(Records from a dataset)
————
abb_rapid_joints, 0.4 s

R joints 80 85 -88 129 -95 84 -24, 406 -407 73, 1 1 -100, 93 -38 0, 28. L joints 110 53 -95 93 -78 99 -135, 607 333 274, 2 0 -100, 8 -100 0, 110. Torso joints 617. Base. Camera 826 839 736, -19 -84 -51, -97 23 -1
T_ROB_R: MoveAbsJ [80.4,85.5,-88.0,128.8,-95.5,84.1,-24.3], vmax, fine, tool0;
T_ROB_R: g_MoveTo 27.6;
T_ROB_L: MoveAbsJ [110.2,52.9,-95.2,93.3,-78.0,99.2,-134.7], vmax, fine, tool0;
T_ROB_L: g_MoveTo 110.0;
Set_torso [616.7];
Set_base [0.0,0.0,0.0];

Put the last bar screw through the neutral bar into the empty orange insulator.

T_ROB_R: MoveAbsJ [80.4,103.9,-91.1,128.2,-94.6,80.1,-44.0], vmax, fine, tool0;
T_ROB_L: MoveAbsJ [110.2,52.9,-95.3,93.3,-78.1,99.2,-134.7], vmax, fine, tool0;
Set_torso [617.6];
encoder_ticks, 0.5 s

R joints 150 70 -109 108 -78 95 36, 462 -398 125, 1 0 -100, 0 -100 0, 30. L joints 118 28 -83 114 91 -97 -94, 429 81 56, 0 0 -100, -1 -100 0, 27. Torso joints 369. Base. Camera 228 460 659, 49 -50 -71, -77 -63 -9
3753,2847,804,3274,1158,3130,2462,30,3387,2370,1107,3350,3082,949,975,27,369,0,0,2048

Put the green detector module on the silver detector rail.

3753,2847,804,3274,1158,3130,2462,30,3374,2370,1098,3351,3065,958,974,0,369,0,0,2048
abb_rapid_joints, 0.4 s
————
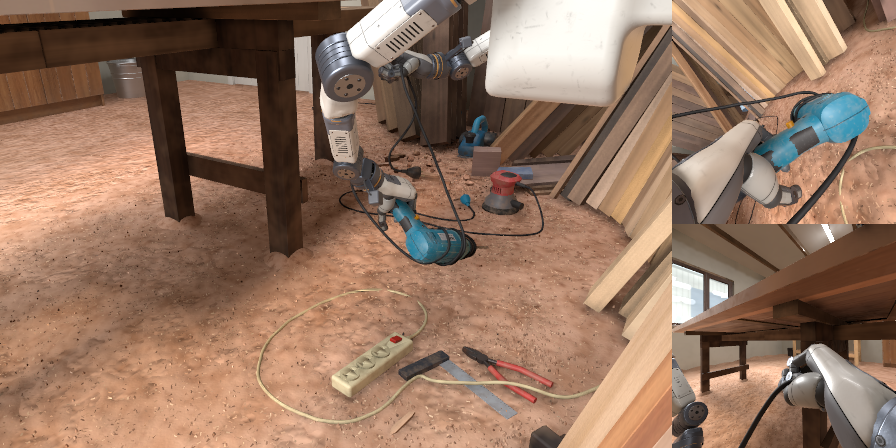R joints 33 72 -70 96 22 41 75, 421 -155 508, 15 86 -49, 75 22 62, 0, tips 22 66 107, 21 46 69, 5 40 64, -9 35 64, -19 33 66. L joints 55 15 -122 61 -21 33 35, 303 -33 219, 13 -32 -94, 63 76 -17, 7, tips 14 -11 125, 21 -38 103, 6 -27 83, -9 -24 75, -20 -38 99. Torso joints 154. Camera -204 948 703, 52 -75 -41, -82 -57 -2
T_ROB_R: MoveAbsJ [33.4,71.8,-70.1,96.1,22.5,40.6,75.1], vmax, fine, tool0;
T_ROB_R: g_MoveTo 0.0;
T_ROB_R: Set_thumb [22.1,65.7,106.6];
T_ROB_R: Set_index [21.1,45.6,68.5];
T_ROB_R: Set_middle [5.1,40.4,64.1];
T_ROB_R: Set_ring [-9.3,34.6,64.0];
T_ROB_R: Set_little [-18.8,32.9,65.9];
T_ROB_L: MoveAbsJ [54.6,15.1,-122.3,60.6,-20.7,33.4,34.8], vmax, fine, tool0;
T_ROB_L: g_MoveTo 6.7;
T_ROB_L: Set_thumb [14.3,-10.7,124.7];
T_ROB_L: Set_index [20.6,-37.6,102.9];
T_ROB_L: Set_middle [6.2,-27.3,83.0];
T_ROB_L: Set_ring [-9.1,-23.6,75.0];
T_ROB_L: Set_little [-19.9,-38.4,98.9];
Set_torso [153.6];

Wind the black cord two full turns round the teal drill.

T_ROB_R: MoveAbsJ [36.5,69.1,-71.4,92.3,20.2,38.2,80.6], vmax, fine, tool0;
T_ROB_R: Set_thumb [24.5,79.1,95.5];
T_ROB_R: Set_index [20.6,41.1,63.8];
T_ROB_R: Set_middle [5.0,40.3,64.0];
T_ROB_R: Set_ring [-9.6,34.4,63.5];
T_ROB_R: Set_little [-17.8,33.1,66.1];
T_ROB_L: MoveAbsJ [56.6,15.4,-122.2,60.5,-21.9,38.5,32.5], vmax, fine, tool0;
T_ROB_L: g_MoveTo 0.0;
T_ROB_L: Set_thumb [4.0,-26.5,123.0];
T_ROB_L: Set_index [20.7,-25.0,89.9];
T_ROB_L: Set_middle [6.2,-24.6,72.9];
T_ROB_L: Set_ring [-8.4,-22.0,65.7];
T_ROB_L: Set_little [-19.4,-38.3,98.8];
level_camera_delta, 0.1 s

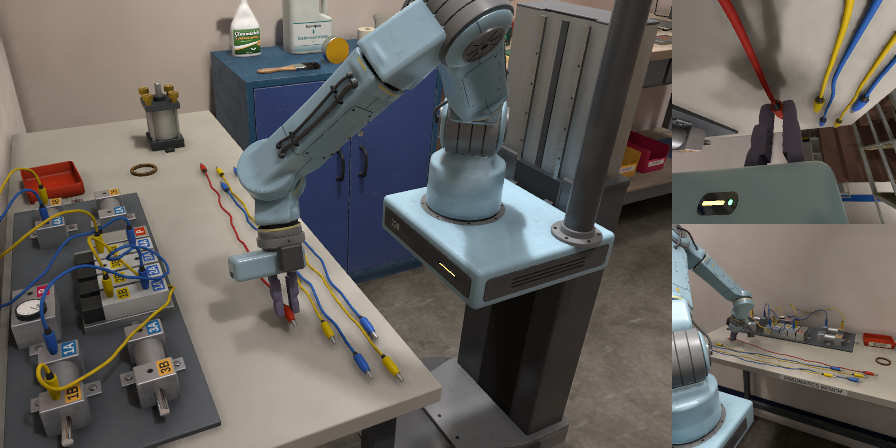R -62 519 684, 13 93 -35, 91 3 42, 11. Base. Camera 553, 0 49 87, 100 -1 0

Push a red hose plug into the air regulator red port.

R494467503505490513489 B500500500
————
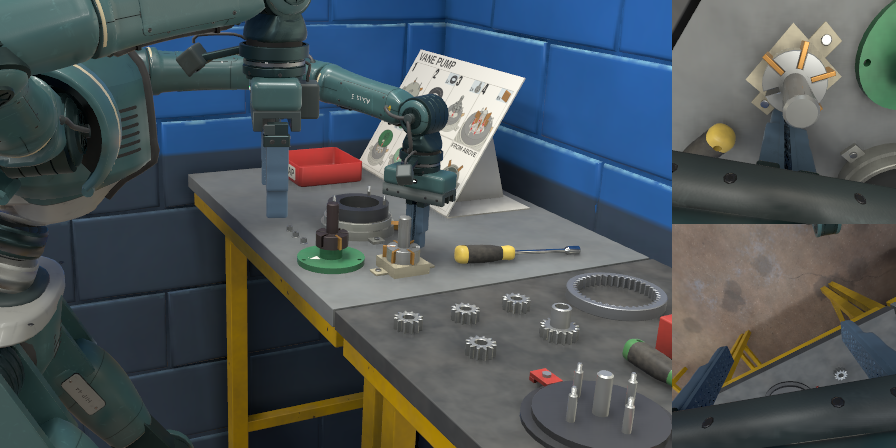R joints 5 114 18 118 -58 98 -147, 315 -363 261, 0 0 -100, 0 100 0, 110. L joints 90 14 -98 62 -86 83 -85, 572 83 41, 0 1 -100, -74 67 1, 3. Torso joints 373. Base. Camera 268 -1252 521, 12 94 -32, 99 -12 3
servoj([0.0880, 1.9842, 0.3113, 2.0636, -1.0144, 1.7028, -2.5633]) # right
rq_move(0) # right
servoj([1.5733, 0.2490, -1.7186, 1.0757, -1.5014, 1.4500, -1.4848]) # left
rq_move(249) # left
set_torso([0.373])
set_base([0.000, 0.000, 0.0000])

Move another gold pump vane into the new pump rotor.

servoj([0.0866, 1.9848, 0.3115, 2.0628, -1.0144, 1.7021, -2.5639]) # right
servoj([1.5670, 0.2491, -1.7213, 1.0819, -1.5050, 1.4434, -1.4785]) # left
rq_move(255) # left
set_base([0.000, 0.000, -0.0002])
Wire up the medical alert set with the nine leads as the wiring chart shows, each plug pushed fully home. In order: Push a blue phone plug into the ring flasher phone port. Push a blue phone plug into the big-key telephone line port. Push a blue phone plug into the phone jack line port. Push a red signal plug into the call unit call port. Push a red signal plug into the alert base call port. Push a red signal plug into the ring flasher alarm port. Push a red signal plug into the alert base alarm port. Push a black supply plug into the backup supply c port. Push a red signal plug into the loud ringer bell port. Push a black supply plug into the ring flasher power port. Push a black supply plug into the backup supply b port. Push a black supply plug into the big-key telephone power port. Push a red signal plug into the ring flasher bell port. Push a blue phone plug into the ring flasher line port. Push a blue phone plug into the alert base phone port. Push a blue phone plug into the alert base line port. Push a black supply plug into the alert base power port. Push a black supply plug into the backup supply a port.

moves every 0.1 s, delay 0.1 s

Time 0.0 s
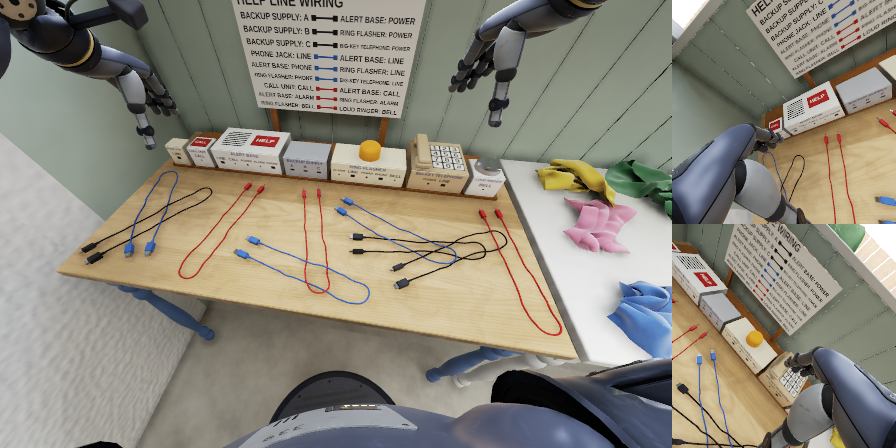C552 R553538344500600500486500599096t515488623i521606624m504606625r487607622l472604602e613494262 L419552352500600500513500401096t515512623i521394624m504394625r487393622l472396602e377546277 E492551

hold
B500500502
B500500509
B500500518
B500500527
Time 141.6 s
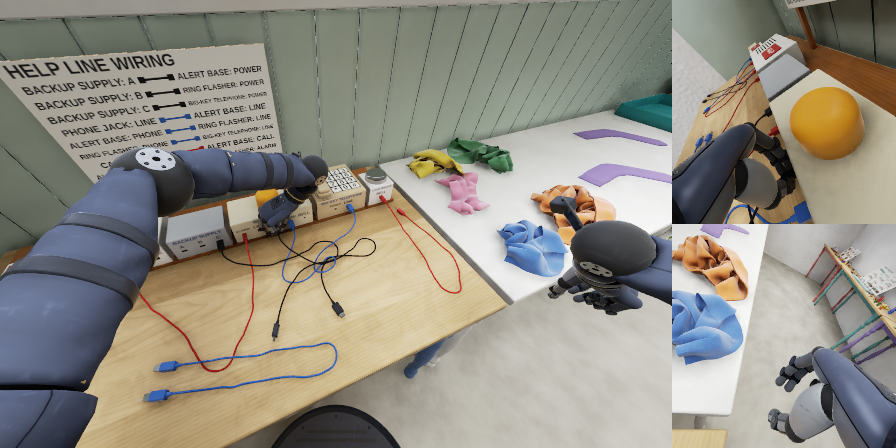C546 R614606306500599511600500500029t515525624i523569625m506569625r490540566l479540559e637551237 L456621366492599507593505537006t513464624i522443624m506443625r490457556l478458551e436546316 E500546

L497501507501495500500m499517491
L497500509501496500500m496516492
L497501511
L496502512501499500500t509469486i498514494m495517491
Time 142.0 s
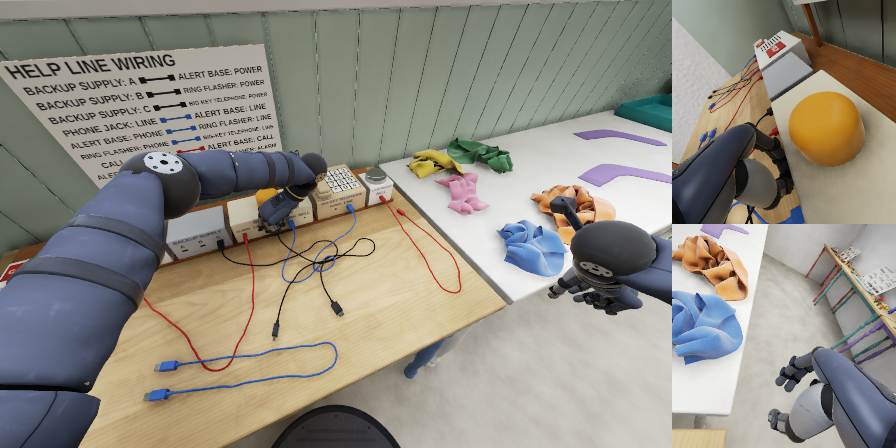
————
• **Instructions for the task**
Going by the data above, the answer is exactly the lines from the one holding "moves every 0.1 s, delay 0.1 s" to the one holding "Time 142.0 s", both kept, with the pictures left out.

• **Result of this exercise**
moves every 0.1 s, delay 0.1 s

Time 0.0 s
C552 R553538344500600500486500599096t515488623i521606624m504606625r487607622l472604602e613494262 L419552352500600500513500401096t515512623i521394624m504394625r487393622l472396602e377546277 E492551

hold
B500500502
B500500509
B500500518
B500500527
Time 141.6 s
C546 R614606306500599511600500500029t515525624i523569625m506569625r490540566l479540559e637551237 L456621366492599507593505537006t513464624i522443624m506443625r490457556l478458551e436546316 E500546

L497501507501495500500m499517491
L497500509501496500500m496516492
L497501511
L496502512501499500500t509469486i498514494m495517491
Time 142.0 s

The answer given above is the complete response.